Abduhl Wal-i-Musi, the lone pirate who surrendered to the U.S. Navy after holding an American container ship captain hostage, arrived in New York last night. The Daily News reports that he "look[ed] young, gaunt and clueless about the federal charges he faces"—he will be arraigned this morning in federal court.
Wal-i-Musi was one of four pirates who tried to hijack the Maersk Alabama in the Horn of Africa. The ship's crew members were able to take back the ship, but the pirates, armed with machine guns, took Captain Richard Phillips as a hostage. Shortly Wal-i-Musi agreed to be taken to a Naval destroyer monitoring the pirates' boat, Navy Seals killed the remaining pirates and rescued Phillips. According to the Post (which calls him the "JOLLY ROGER" because he smiled at one point for photographers, sources say that the "kidnapping and other charges [he faces carry] a maximum of life in prison."

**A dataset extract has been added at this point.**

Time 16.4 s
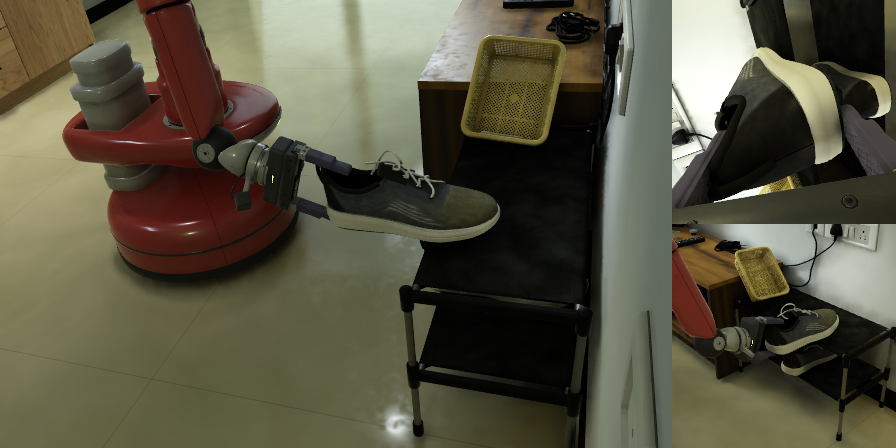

Musi's mother Adar Abdirahman Hassan, who says her son is only 16 though investigators say he is 18, told the AP that her son was drawn to piracy by "gangsters with money" and asked President Obama for help, "I appeal to President Obama to pardon my teenager; I request him to release my son or at least allow me to see him and be with him during the trial." The director of the Somali Justice Advocacy Center said the pirate's family had asked for help; Omar Jamal said, "What we have is a confused teenager, overnight thrown into the highest level of the criminal justice system in the United States out of a country where there's no law at all."
A Chicago lawyer (and Brooklyn Law grad) Michael Passman told the Daily News that it's been 100 years since the last piracy trial, adding Wal-i-Musi may have difficulties finding a lawyer, "Anyone who ever defended one of these cases has been dead for 100 years."